The response of decision makers
Neil Ellliot, the interim director of social services at the council, said the positive impact is that people will continue to be supported to be as independent and safe as possible and there will be better value, more cost-effective and sustainable services without reducing the availability of services provided.
He also said it would protect front-line care jobs and any new services commissioned will be delivered in new geographical zones improving the overall efficiency of the service by cutting down on travel and there will be an outcome based approach to allow the service to support people in the community.
He also said he believes the positive impacts outweigh the negative impacts all of which can be mitigated.
Cabinet member for health and social care Councillor Gareth Caple said: “This revised approach aims to achieve a sustainable model that in no way reduces the availability of the service, rather it would enable long-term commissioning arrangements to be improved.”
He said the council would continue to support people to be as independent as possible by continuing to provide the intermediate/reablement service. He acknowledged it’s a “difficult decision” and that he is “acutely aware of the concerns raised which are being addressed.”

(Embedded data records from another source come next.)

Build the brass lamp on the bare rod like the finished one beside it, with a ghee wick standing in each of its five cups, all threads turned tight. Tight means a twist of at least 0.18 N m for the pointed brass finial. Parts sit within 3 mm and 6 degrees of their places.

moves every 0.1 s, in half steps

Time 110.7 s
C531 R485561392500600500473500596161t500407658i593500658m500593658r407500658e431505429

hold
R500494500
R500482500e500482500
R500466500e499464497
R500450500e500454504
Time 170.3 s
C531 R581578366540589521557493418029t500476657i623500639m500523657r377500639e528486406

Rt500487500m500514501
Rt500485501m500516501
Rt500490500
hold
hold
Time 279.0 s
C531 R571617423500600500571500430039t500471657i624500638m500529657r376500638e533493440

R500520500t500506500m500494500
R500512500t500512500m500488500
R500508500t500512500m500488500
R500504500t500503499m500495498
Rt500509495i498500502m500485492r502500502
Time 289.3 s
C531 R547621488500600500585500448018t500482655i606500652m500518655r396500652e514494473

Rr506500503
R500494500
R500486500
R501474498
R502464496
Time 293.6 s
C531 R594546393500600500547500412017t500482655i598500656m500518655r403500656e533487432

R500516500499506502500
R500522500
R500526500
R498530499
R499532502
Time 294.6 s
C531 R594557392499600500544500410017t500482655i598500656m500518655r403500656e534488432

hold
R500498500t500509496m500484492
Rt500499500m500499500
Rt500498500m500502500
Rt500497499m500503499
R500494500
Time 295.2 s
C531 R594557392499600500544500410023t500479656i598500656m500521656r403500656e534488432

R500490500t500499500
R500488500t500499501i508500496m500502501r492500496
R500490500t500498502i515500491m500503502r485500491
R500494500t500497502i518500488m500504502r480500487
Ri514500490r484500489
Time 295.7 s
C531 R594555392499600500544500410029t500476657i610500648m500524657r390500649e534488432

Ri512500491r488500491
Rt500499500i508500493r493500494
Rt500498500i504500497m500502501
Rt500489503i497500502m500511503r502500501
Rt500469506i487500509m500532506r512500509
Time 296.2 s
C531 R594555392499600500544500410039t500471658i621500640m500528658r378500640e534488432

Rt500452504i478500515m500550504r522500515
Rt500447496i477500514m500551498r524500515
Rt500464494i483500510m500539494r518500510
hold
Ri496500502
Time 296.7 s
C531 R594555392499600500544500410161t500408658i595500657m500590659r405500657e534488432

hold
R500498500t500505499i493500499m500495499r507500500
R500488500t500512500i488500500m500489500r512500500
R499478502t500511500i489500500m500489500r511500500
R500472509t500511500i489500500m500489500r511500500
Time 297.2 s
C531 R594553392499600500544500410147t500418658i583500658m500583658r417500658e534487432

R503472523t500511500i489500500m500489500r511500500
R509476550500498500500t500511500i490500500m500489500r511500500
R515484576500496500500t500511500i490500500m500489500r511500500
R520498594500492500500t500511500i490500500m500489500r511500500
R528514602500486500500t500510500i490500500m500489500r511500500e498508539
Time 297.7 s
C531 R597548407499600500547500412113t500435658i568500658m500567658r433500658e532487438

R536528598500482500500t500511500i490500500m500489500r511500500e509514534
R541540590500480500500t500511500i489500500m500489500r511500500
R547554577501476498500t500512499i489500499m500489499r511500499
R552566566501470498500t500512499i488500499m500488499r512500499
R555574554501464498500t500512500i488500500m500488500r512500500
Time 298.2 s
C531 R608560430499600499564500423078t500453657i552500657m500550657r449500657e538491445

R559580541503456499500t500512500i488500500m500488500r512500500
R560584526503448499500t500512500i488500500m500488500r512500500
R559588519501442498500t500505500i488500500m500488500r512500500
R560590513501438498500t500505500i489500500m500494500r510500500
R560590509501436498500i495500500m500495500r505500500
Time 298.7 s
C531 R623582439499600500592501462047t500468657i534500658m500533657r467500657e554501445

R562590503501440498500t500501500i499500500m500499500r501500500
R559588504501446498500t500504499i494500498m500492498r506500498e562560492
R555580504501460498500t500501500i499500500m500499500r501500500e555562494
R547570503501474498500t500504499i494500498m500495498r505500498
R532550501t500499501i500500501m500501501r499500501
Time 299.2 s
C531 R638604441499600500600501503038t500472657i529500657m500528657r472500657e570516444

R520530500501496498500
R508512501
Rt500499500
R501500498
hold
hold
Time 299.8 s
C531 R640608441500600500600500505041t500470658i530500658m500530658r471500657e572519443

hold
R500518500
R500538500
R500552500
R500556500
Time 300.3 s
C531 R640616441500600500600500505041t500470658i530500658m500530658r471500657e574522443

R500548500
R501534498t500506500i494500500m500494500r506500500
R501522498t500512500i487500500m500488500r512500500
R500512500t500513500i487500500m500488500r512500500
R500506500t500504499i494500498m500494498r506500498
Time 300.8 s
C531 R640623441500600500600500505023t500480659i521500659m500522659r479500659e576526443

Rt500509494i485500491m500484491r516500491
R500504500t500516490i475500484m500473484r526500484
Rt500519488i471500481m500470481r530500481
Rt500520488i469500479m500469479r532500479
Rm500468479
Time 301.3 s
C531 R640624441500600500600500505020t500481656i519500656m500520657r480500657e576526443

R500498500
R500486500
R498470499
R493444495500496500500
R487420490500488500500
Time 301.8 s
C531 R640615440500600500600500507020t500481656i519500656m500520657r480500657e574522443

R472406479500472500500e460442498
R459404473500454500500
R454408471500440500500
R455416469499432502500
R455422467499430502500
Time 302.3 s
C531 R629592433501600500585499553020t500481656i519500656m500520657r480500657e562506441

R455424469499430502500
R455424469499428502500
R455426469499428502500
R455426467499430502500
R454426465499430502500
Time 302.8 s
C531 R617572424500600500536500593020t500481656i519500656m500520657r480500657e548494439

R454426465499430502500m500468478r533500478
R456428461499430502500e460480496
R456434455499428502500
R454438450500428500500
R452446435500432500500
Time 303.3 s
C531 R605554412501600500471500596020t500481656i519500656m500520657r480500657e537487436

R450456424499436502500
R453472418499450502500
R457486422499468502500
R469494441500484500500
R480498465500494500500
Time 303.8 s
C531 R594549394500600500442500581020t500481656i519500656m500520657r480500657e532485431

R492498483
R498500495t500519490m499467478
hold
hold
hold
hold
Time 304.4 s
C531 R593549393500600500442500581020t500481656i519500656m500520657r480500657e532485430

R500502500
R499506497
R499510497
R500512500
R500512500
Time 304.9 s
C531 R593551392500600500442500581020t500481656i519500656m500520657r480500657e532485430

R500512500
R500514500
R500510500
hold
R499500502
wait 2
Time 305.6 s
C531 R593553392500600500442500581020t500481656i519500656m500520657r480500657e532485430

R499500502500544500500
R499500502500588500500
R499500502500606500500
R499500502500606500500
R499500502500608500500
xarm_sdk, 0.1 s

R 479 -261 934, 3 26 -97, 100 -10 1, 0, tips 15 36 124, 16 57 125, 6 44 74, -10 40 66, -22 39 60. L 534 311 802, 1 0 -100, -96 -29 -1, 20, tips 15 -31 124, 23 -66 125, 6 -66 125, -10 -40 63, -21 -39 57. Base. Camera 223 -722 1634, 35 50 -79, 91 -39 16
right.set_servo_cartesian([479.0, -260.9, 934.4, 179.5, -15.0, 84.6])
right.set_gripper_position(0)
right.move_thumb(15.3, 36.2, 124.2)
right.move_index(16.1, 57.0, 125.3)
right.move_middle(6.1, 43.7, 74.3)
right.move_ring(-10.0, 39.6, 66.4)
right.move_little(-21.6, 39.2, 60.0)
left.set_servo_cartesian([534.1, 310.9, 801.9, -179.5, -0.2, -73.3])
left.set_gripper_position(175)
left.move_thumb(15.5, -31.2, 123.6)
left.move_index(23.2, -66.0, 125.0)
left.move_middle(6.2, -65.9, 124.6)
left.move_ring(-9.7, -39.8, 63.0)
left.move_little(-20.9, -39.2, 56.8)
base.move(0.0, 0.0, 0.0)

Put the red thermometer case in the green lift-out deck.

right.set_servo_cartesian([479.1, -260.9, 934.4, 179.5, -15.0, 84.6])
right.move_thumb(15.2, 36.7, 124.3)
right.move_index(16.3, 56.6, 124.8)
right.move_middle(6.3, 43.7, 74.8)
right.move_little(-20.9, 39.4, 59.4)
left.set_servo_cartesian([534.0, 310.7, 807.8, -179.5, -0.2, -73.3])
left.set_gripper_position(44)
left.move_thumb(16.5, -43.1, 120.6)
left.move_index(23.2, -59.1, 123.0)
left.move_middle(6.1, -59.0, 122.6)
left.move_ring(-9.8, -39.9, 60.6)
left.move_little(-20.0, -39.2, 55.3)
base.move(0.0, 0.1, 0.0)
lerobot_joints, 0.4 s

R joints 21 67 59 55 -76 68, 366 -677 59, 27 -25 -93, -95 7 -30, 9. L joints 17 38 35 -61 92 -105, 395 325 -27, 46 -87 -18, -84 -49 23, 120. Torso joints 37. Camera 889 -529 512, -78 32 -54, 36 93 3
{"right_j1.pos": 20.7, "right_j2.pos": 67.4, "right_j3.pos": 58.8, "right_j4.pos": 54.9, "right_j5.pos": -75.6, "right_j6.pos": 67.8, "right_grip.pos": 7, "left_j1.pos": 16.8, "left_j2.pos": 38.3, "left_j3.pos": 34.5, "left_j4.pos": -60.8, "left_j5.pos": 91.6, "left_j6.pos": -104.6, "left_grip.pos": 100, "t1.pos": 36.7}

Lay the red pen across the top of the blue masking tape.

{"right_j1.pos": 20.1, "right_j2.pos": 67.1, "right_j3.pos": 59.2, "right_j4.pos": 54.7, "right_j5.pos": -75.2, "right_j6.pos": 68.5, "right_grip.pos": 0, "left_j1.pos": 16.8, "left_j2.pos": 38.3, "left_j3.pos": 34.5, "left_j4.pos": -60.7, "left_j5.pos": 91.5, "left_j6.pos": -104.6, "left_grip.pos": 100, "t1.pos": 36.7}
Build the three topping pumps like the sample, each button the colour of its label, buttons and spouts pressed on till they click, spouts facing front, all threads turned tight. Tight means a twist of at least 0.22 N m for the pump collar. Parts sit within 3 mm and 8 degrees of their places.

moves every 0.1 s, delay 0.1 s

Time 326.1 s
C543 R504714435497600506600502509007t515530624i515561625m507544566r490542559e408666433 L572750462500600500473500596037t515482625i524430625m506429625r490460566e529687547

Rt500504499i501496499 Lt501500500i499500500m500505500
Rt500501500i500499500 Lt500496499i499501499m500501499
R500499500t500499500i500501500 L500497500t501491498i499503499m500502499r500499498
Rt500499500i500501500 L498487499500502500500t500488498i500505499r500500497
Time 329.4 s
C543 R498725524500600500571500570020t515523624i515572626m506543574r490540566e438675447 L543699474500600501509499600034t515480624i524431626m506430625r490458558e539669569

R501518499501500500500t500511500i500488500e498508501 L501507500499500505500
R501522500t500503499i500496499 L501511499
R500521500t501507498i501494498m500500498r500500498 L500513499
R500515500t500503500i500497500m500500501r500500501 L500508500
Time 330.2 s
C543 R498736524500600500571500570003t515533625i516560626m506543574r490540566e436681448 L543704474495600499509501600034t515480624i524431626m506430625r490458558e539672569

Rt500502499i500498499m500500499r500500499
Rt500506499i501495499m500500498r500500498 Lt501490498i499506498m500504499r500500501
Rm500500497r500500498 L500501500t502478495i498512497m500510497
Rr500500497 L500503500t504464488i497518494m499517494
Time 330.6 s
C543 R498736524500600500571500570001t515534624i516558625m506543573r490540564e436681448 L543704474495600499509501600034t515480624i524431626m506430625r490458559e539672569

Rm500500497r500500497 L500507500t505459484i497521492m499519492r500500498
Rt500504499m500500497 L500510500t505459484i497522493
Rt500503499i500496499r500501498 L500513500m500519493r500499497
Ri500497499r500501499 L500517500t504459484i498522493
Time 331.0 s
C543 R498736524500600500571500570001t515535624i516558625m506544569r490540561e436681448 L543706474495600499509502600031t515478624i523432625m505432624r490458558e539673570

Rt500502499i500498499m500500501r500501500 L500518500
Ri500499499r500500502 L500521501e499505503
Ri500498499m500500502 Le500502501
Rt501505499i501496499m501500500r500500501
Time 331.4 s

But he said it would see them continue to deliver all intermediate and reablement care in house, make the sector more resilient and that it should improve staff recruitment and retention and he was satisfied that it would have no impact on the level of care.
Council officer Paul Griffiths said they’ve calculated a financial impact of £1.5m but that they may be looking at this as a cost avoidance rather than a cost saving because of things like increases in inflation and increased demand.
He also said that the option to take back all long-term home care in house was discounted from a financial perspective as it is estimated to cost £12.5m a year in the context of a projected total budget gap for the council of £35m next year.
The views of councillors
Councillor Mike Powell, a committee member, asked that if 200 staff being affected isn’t considered a key decision then how many employees do need to be affected?
He said: “This is a decision which should’ve gone to scrutiny. It didn’t. This is the opportunity that we have to say ‘let’s scrutinise it’ and we could all be happy as councillors that the correct decision has been made.”
He added that committee members are asking questions which would have gone through scrutiny and the meeting is not to scrutinise it but whether or not it needs to be scrutinised.
Councillor Scott Emanuel, another committee member, said it’s clear to him that given the current financial environment, bringing the long-term home care service back in house fully is not an option.
Councillor Karen Morgan, one of those councillors who signed the call-in, said: “The volume of questions that have been asked clearly showed the need for further scrutiny.”
She said this was a key big decision and she said that there was plenty of time for consultation yet this has not been done, adding that no one who has spoken to her about it supports the proposal.